Consumers are specialist agents — either server-side for roles that talk to the LLM directly, or the AgentHub daemon for dev / qa that code-gen locally.

When a plan is approved:

  1. ChiefOfStaffService.planTicket() writes N child ticket rows.
  2. Each ticket’s dependsOn list is set from the plan’s step.dependsOn field.
  3. Tickets with empty dependsOn are enqueued immediately. The rest stay pending with dependsOn populated.
  4. As upstream tickets transition to done, their downstream dependents get enqueued.

On ticket.failed:

  • Retry — if the failure looks transient (network, 5xx from provider), the queue’s BullMQ retry policy handles it (3 attempts, exponential backoff). Status stays in_progress across retries.
  • Replan — if the failure is structural (bad prompt, missing context), the chief-of-staff subscribes to the event and creates a new plan (attempt 2 or 3). Old plan + tickets transition to superseded.
  • Escalate — same failure signature repeating → DM the exec with details. No further automatic action.

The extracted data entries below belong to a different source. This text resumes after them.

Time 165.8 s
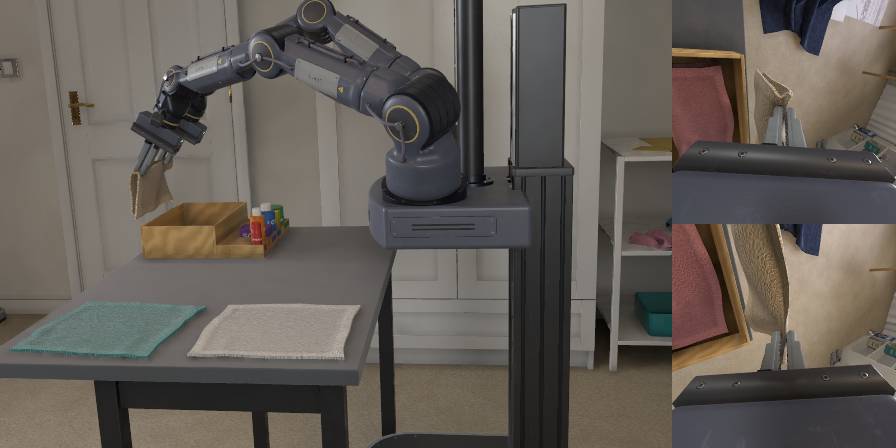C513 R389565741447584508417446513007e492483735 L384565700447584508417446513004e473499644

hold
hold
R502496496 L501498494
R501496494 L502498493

Tickets in the same plan without dependsOn relationships run in parallel. Max concurrency per role is set via queue concurrency (BULLMQ_CONCURRENCY_<ROLE>=N, default 5).

Every transition writes to audit_log:

  • ticket.created
  • ticket.claimed
  • ticket.transitioned (with before/after status)
  • ticket.failed (with error signature)
  • ticket.replanned

Queryable from Activity page.

Earlier versions had a separate AgentTask table that’s gradually being retired (see DEFERRED.md). Tickets are the canonical rows; AgentTask mirrors are reverse-mirrored for back-compat until BAAgentService is rewritten.

Do NOT introduce new callers that write AgentTask directly.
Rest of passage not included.